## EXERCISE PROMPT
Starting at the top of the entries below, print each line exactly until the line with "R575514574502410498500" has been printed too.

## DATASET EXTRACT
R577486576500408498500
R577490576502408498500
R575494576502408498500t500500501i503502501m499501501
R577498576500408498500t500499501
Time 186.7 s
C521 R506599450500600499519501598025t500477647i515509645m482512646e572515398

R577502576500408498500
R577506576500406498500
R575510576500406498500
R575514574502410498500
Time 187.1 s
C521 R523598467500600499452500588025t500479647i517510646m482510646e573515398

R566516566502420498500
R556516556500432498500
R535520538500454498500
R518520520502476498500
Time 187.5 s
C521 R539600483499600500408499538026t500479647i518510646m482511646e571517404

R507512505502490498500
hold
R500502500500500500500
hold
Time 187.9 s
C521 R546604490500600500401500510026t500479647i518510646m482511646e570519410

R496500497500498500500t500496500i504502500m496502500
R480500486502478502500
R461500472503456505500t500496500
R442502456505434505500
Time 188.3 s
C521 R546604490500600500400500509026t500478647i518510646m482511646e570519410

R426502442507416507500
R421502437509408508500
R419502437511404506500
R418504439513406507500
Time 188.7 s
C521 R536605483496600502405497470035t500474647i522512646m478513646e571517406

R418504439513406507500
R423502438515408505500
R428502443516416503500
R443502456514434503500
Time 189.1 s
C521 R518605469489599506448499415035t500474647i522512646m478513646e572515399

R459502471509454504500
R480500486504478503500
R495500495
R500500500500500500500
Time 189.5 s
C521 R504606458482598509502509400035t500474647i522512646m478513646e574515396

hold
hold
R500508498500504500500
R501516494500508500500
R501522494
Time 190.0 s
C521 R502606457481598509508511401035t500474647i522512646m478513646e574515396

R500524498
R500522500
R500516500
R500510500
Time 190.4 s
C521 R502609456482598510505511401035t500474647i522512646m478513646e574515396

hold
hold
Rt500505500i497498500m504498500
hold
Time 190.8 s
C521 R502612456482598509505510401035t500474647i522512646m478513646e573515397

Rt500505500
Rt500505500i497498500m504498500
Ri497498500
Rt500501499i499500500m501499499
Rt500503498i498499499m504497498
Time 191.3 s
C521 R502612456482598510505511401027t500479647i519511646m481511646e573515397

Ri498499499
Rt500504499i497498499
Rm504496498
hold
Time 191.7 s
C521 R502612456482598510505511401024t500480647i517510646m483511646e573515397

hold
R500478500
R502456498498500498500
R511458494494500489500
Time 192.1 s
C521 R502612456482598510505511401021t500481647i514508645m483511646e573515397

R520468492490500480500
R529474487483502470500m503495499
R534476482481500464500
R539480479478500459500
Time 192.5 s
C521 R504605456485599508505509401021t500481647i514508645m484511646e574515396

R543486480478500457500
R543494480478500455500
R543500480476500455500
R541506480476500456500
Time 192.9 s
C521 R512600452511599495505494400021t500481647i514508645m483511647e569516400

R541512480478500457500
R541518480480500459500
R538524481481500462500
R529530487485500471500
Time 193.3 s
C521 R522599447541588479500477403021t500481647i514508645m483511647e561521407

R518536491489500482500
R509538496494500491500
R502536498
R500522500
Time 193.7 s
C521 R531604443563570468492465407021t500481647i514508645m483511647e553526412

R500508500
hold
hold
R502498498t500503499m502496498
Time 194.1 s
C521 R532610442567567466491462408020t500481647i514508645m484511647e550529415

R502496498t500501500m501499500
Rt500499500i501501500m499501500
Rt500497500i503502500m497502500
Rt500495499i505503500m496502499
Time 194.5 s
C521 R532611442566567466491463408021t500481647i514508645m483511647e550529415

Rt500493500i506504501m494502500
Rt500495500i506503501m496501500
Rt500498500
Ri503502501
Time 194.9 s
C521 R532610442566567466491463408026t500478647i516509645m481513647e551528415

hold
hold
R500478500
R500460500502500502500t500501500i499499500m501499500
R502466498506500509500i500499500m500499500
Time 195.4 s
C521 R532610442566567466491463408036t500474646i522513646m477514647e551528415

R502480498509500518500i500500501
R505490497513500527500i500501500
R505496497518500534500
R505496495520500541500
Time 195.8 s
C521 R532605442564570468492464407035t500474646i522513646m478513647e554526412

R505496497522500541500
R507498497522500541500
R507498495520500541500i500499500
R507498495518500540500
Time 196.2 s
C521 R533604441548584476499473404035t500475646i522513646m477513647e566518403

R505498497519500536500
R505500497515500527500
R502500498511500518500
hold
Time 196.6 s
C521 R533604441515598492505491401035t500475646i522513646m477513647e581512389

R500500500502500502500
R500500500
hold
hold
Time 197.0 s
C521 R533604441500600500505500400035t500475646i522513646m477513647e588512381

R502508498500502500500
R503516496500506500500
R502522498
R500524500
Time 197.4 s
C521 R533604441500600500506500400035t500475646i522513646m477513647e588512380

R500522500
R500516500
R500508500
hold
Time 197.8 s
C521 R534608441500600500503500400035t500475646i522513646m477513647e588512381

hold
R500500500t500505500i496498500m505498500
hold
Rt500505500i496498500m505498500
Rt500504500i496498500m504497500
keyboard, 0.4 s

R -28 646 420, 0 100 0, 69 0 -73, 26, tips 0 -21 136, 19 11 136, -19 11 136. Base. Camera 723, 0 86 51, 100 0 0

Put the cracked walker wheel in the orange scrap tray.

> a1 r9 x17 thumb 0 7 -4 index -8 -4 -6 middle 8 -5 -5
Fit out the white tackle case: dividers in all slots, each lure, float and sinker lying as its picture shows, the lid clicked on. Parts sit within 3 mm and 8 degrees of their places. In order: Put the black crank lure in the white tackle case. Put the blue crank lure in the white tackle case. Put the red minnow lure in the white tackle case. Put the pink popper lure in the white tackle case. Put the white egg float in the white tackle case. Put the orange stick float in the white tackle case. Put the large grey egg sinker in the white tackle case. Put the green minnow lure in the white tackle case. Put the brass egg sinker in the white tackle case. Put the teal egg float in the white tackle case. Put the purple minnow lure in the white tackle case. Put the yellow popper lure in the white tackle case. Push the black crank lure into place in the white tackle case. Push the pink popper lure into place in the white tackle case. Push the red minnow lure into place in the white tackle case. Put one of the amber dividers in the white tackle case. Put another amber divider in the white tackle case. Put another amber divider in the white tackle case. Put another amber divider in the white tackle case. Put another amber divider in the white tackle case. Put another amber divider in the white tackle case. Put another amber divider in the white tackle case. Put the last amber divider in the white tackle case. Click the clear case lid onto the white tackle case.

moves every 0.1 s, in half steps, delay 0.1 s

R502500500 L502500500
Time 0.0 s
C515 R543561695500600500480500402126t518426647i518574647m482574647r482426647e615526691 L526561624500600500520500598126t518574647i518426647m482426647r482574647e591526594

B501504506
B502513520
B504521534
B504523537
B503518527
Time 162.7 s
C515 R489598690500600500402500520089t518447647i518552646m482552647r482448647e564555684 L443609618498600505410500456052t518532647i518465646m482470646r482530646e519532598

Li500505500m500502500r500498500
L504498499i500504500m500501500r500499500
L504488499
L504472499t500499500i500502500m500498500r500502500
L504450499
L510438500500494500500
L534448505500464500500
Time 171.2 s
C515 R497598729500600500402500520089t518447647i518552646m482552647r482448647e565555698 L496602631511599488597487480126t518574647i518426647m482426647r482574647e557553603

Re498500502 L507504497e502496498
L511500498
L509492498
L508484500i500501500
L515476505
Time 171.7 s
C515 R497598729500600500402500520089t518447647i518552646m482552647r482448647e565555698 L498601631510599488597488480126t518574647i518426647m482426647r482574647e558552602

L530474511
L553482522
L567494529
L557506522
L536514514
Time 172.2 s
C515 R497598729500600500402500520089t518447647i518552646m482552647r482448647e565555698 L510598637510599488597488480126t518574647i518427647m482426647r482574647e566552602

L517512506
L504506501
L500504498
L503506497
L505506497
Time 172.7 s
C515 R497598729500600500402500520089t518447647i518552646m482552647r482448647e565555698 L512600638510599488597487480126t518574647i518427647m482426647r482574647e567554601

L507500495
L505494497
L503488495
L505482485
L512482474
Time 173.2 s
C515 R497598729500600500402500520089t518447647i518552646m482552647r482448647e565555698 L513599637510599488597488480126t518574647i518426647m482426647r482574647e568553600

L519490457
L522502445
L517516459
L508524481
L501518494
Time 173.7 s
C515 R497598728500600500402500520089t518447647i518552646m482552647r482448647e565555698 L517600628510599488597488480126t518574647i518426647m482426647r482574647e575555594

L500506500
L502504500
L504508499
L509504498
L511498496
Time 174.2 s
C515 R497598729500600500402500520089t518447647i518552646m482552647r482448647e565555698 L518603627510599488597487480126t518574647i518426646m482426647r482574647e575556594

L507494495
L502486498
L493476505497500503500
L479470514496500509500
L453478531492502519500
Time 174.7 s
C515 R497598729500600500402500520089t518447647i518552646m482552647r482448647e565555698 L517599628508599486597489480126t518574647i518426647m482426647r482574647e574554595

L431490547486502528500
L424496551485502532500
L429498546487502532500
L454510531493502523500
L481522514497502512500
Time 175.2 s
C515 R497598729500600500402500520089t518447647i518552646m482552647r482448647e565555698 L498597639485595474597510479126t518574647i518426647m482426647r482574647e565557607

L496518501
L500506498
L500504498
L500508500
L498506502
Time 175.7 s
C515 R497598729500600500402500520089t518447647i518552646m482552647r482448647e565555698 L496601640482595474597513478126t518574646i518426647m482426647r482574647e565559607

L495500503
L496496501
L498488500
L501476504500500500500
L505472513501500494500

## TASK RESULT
R577486576500408498500
R577490576502408498500
R575494576502408498500t500500501i503502501m499501501
R577498576500408498500t500499501
Time 186.7 s
C521 R506599450500600499519501598025t500477647i515509645m482512646e572515398

R577502576500408498500
R577506576500406498500
R575510576500406498500
R575514574502410498500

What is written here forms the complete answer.